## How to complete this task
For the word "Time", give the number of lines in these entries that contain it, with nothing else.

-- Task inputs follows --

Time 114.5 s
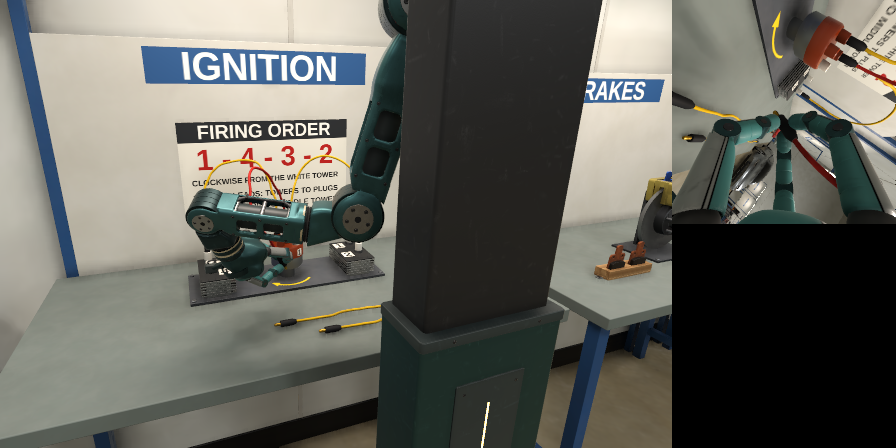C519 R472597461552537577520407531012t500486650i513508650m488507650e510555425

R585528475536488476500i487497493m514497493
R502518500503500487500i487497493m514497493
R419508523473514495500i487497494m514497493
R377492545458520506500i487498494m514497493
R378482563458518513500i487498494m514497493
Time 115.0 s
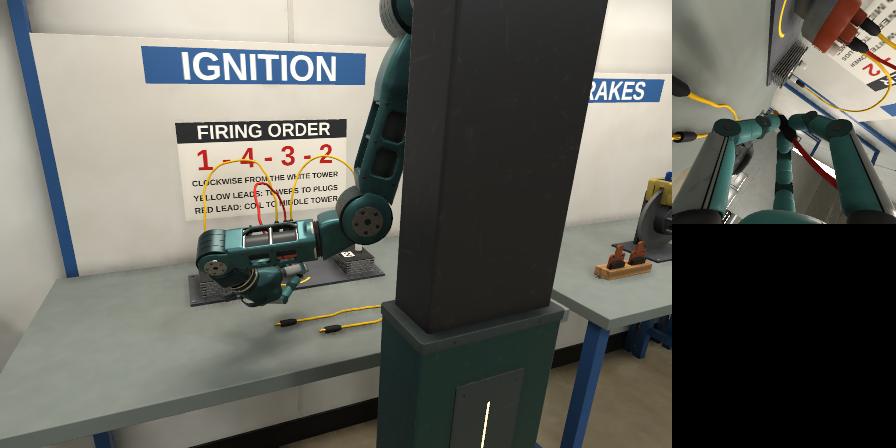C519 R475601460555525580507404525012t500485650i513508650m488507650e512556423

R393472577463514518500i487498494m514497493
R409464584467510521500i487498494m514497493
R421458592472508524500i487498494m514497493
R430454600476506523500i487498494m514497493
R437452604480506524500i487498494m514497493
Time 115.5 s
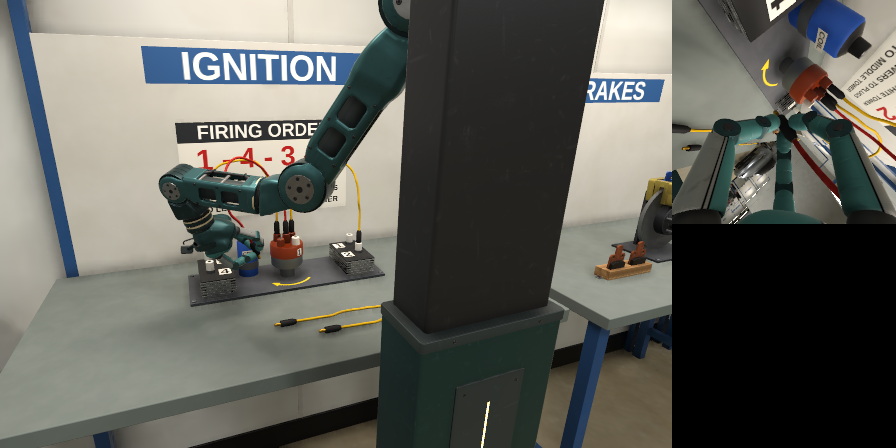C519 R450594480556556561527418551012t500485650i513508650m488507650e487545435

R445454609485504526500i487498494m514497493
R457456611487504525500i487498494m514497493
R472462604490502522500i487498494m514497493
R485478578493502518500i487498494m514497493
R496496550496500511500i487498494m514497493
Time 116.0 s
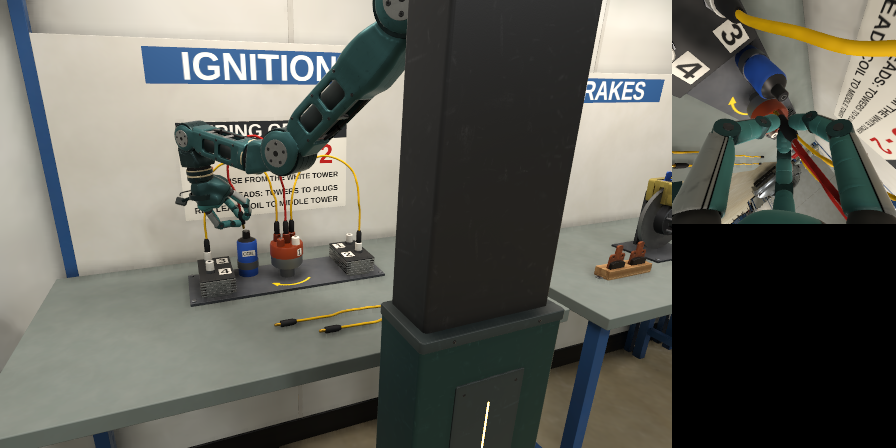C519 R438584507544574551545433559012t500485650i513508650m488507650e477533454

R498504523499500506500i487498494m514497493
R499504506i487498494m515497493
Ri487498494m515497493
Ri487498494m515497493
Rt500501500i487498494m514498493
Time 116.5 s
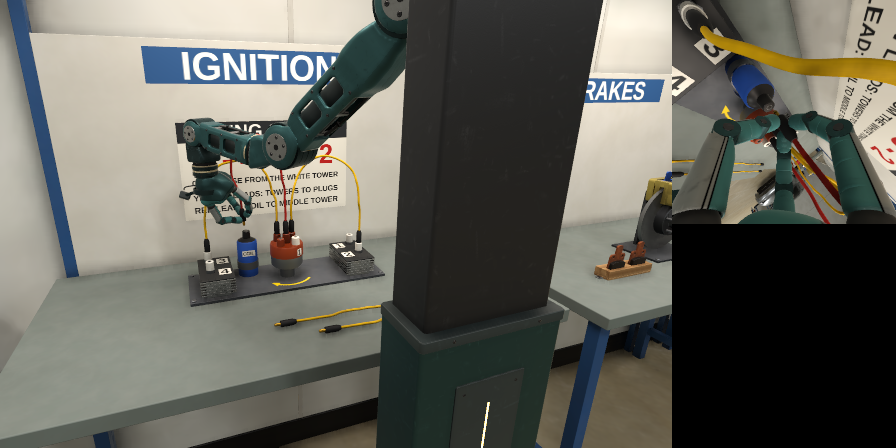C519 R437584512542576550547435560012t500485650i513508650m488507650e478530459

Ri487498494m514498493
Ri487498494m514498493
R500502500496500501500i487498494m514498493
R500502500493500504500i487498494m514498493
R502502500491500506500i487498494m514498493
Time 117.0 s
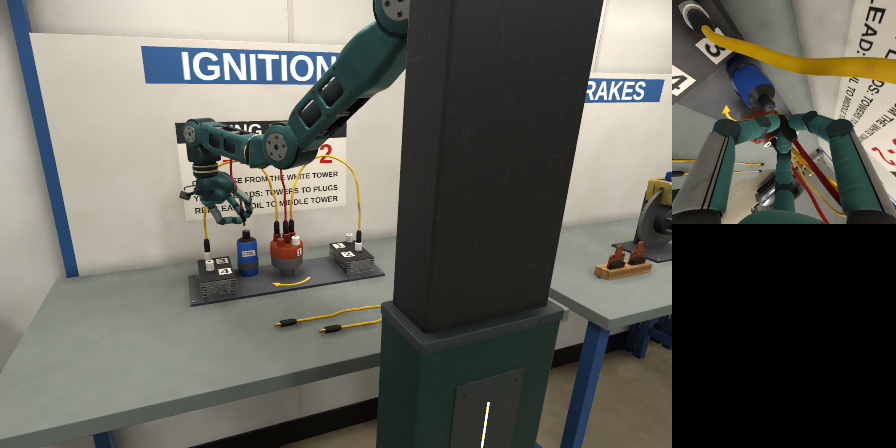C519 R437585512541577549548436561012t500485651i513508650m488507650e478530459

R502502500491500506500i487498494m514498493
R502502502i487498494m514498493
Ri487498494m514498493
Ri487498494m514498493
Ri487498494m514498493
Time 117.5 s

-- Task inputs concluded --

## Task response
7